QUESTION:        Our Medical Staff Credentials Policy has a detailed list of threshold eligibility criteria.  In the provisions that deal with criminal histories, the policy mentions felonies and misdemeanors that involve “moral turpitude.”  What’s moral turpitude?

ANSWER:            Moral turpitude is a broad term that can be used to refer to a variety of crimes.  Black’s Law Dictionary defines moral turpitude as “conduct that is contrary to justice, honesty, or morality.”  The State Department’s Foreign Affairs Manual explains that the most common elements of moral turpitude are “(1) Fraud; (2) Larceny; and (3) Intent to harm persons or things.”  Blended together, you might say that moral turpitude refers to acts which clearly involve fraud, larceny, or an unjust attempt to cause serious harm to persons or property.  If you have any one of those three ingredients, you’re most likely dealing with an act of moral turpitude.

Be prepared for applicants who try to hide their questionable criminal history by twisting the meaning of “moral turpitude” or understanding it in a very narrow sense.  For example, maybe an applicant has been convicted of crimes relating to the possession of controlled substances.  This person might argue that his conviction didn’t involve moral turpitude, because he didn’t obtain the controlled substances by fraud, didn’t steal them, and didn’t intend to hurt anyone else by using them.

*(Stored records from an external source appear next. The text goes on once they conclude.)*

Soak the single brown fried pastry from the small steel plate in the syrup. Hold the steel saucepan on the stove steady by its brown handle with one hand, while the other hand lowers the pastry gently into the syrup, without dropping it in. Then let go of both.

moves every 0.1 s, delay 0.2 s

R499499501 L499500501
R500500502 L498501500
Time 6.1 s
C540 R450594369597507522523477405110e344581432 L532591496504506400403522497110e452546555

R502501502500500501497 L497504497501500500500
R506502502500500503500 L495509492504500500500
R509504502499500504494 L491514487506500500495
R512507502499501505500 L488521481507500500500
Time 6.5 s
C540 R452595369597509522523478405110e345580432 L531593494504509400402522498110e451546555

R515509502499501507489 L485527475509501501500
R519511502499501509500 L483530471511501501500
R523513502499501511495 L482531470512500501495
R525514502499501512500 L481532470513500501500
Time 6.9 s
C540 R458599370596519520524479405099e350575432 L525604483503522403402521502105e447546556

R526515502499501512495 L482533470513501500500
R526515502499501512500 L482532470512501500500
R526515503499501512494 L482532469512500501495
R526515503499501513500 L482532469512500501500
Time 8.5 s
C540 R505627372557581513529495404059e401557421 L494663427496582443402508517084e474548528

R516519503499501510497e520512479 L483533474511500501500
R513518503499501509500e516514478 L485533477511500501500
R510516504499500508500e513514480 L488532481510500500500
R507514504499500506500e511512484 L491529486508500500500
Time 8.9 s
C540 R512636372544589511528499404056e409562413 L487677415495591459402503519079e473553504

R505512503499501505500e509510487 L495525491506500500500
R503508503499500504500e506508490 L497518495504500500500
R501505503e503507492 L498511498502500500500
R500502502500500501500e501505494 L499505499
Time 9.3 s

For this reason, keep in mind that “moral turpitude” is not a catch-all term and won’t patch up a set of poorly-drafted threshold eligibility criteria.  However, we do recommend including it in your policies, because it encompasses a wide variety of criminal conduct that could reflect negatively on a person’s suitability for Medical Staff appointment.  As a best practice, consider calling out other specific categories of offenses, such as criminal possession of controlled substances, so that you get a full picture of an applicant’s background.

While we always advise our clients to adopt robust eligibility criteria and to set a high standard for their Medical Staff, we recognize that criminal backgrounds can be a controversial subject and that institutions will have different perspectives on the matter.  The most important thing is to ensure that your policies reflect your values and your goals.